DRL-Based Federated Learning for Efficient Vehicular Caching Management
Piyush Singh, Bishmita Hazarika, Keshav Singh, Cunhua Pan, Wan-Jen Huang, Chih–Peng Li
Abstract
In this study, we present a hybrid deep reinforcement learning (DRL) algorithm, trained using vehicular federated learning (VFL), specifically tailored for dynamic vehicular networks with historical data. Our approach utilizes VFL-based DRL to refine the caching scheme in these networks, focusing on predicting and storing the most effective content nearby to enhance cache efficiency and reduce content request delays.
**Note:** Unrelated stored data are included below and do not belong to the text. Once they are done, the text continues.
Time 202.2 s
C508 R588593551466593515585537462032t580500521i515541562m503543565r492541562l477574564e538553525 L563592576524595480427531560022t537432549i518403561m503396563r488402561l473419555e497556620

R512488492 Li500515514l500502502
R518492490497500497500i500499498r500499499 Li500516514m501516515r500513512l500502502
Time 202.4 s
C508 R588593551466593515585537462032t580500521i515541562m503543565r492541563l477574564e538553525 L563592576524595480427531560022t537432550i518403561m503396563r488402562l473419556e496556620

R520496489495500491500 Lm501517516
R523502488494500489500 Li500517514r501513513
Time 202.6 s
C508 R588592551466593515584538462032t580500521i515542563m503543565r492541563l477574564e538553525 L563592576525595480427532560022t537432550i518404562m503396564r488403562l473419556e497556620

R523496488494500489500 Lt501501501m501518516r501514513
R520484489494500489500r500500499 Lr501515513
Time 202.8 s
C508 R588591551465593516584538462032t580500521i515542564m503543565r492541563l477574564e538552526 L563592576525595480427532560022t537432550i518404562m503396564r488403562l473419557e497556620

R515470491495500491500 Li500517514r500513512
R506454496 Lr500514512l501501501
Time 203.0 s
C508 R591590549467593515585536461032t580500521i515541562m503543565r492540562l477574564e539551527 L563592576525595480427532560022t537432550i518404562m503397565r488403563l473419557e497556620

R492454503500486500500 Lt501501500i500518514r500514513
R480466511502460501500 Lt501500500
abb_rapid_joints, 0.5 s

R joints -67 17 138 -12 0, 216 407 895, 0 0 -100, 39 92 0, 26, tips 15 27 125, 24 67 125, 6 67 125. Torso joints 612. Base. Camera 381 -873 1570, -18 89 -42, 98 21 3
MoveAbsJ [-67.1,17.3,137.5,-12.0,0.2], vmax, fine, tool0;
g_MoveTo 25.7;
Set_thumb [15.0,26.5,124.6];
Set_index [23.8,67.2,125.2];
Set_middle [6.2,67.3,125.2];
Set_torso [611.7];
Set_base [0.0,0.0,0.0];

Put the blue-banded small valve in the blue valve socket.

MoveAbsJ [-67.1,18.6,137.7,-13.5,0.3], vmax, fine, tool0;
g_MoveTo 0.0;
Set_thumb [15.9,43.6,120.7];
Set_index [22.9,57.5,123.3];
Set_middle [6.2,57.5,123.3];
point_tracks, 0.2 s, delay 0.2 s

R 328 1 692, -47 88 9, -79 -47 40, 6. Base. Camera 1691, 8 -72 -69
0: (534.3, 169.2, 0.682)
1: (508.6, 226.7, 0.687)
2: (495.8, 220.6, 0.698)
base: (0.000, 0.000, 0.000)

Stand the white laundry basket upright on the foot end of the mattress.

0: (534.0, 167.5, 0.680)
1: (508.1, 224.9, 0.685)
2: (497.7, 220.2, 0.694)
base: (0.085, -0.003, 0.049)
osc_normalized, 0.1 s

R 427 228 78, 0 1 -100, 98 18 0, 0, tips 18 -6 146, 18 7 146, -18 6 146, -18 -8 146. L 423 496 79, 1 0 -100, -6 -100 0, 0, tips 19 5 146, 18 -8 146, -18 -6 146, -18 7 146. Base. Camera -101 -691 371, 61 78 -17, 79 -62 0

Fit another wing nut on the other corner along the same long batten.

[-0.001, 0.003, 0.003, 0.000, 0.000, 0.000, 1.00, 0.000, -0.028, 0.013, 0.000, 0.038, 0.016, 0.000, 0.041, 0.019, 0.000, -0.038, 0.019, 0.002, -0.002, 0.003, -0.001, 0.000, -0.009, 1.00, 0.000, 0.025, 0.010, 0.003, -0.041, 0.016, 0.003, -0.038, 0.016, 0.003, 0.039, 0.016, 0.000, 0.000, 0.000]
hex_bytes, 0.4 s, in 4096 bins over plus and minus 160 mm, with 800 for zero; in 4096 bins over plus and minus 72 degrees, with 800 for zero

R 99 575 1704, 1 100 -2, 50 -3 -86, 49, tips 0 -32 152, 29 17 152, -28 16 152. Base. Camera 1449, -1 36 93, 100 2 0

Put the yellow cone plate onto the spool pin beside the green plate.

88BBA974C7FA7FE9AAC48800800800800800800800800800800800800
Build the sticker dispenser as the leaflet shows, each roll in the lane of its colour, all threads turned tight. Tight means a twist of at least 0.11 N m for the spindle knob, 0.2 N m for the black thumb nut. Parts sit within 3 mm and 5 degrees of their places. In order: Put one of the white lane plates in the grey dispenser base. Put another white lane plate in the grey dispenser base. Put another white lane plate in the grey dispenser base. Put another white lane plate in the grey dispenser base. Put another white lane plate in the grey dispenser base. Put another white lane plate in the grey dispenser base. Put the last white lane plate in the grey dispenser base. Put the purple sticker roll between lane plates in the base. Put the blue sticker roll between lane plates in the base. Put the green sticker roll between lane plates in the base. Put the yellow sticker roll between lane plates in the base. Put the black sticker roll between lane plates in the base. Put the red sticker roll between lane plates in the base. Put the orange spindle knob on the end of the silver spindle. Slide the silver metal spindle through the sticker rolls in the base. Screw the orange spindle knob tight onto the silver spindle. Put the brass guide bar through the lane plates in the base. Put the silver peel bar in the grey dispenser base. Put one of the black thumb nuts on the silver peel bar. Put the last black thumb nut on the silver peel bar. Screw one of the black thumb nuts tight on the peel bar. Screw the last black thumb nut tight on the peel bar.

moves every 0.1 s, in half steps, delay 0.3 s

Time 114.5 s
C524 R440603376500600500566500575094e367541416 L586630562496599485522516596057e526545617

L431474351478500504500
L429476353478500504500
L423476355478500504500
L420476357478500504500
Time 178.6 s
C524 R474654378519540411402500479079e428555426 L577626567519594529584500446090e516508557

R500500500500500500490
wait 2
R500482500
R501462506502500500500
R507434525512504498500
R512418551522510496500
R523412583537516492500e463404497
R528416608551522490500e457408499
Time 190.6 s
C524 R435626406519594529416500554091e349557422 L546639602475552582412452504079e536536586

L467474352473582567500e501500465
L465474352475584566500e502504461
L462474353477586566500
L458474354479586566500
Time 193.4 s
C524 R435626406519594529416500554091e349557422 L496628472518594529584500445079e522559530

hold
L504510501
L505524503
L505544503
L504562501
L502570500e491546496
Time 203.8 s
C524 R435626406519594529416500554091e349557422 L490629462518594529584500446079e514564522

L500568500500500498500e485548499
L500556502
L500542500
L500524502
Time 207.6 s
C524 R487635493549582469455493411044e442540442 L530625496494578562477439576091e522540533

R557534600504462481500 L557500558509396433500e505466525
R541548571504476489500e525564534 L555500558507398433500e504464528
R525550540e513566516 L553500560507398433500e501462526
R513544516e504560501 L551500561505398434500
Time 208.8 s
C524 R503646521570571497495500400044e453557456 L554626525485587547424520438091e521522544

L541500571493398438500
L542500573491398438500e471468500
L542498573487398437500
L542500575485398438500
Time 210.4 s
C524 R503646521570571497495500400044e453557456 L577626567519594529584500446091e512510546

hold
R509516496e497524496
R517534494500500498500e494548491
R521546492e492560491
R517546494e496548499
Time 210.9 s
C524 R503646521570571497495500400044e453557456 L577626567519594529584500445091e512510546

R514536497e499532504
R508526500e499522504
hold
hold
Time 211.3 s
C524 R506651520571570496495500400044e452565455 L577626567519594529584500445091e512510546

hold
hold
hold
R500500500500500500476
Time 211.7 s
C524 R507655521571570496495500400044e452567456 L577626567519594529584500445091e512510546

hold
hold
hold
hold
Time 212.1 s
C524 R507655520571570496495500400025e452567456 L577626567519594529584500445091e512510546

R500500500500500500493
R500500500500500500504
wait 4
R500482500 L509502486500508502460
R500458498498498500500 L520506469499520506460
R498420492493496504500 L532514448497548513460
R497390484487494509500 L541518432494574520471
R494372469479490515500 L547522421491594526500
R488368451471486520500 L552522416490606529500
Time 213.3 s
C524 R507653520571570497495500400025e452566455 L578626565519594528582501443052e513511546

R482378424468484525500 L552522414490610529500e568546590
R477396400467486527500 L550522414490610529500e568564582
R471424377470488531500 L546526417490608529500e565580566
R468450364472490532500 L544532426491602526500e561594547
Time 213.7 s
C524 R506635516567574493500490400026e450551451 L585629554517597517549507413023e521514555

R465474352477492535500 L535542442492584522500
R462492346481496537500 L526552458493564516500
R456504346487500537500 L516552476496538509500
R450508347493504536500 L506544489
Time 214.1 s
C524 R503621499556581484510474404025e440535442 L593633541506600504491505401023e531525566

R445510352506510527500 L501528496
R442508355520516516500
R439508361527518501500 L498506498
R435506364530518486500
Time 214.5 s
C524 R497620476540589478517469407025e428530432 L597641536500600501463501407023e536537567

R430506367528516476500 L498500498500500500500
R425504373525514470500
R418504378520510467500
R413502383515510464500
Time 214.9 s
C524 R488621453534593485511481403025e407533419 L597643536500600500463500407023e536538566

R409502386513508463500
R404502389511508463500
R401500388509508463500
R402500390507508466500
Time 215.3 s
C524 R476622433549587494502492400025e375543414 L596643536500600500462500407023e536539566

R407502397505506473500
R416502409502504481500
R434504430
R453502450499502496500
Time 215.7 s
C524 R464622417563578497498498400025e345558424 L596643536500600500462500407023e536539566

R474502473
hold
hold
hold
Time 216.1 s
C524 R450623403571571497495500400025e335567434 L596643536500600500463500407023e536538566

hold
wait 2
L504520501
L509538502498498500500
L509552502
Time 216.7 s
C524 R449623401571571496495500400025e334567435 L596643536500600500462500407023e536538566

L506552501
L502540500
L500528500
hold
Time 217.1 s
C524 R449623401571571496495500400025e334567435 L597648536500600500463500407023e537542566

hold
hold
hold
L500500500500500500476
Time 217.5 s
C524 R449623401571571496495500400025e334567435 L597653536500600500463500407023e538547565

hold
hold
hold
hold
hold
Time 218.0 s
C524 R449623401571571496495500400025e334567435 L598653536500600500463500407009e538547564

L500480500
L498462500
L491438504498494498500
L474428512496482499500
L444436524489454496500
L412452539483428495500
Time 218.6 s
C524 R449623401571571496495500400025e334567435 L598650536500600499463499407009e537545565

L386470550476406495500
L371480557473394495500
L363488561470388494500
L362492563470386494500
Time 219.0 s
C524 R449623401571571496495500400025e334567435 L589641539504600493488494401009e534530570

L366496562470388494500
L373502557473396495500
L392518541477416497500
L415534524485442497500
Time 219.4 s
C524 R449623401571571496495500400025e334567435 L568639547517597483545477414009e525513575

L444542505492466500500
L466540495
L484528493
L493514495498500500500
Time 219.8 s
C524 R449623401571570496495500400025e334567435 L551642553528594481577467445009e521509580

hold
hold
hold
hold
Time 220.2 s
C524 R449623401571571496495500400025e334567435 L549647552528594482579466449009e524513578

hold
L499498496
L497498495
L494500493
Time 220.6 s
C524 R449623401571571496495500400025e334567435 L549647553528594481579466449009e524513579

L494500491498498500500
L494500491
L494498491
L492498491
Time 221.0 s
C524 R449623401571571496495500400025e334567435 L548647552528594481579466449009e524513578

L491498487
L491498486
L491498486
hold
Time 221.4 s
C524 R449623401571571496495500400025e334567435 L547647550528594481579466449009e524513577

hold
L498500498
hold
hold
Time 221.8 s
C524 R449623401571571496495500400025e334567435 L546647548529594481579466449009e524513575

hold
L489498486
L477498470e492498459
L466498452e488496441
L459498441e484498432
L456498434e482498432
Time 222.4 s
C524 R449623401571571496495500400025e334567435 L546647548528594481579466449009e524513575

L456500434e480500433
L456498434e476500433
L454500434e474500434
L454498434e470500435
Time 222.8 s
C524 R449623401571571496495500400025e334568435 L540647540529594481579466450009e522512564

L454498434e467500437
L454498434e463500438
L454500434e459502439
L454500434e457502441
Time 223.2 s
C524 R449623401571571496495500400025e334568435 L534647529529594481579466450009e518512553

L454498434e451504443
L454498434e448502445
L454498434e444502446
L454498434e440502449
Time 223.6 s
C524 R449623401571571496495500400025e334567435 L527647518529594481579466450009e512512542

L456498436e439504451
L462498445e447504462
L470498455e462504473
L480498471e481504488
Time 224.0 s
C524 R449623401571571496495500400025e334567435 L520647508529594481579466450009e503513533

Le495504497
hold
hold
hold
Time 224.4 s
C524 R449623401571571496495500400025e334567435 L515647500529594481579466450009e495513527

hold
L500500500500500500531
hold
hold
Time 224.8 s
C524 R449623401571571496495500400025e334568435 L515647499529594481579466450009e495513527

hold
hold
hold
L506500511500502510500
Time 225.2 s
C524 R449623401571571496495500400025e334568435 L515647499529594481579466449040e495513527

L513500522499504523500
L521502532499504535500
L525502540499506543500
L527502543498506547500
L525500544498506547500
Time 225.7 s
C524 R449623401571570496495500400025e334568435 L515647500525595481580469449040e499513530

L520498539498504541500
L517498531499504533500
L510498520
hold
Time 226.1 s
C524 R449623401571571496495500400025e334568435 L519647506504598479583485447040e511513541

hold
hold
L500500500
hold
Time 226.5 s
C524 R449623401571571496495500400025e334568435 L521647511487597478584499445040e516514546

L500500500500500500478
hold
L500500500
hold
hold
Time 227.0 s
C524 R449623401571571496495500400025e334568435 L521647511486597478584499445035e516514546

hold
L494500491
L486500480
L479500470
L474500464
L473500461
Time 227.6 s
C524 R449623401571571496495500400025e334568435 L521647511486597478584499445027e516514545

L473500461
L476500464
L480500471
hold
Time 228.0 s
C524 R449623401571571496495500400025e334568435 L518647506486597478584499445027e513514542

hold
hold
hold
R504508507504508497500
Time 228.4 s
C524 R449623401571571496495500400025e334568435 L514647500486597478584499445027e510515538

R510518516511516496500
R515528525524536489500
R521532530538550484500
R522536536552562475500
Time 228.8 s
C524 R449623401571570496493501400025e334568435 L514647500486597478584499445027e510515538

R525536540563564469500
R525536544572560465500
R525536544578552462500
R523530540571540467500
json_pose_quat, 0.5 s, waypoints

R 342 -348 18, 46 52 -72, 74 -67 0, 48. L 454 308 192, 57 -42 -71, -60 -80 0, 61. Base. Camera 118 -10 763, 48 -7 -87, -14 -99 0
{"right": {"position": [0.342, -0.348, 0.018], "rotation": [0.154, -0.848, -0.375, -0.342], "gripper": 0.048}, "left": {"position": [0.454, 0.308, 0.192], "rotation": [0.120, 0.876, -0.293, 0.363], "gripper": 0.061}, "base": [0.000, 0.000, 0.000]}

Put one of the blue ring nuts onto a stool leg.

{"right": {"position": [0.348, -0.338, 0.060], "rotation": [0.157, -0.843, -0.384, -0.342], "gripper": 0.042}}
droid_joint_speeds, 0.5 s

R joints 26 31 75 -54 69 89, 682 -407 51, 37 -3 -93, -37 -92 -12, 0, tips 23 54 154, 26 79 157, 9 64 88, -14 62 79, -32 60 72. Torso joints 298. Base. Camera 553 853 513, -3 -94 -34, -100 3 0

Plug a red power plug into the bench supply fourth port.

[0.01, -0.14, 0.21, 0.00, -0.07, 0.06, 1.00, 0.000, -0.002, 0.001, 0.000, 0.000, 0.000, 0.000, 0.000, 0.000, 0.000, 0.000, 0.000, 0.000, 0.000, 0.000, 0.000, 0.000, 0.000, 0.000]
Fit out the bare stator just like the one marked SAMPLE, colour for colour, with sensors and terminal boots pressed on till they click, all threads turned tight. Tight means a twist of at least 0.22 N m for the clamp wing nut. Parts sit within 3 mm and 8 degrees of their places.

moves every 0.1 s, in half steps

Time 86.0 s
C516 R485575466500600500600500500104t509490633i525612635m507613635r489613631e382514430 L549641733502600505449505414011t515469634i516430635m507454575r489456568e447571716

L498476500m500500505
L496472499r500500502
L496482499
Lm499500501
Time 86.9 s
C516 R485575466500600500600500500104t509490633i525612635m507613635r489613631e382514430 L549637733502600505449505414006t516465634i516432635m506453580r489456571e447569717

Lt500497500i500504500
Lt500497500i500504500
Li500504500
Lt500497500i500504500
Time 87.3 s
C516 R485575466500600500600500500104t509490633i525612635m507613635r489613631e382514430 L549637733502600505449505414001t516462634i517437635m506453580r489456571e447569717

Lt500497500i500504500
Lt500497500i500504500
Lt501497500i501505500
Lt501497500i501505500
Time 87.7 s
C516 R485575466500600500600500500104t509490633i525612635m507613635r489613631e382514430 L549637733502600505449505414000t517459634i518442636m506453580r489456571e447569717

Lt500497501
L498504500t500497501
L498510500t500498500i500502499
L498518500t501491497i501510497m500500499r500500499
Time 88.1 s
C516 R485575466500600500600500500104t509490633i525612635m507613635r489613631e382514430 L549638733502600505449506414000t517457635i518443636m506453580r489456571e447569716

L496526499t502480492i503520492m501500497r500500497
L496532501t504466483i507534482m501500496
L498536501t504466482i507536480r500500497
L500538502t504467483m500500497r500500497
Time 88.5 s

We propose a modified proximal policy optimization (mPPO)-based approach for the DRL-based decision making for caching management, which combines the advantages of proximal policy optimization (PPO) and double deep Q-network (DDQN). Our study encompasses a vehicular framework that includes a central edge node (CEN), roadside units (RSUs), unmanned aerial vehicles (UAVs), and vehicles equipped with historical data. We tackle the challenges posed by varying vehicle density and mobility, nonuniform RSU coverage, and constrained caching capacity. Through comprehensive simulations, we demonstrate that the mPPO outperforms the conventional DRL methods like PPO and DDQN, as well as heuristic approaches. These results underscore the efficacy of the VFL-based mPPO in dynamic vehicular networks, confirming its potential as a viable solution for real-world applications.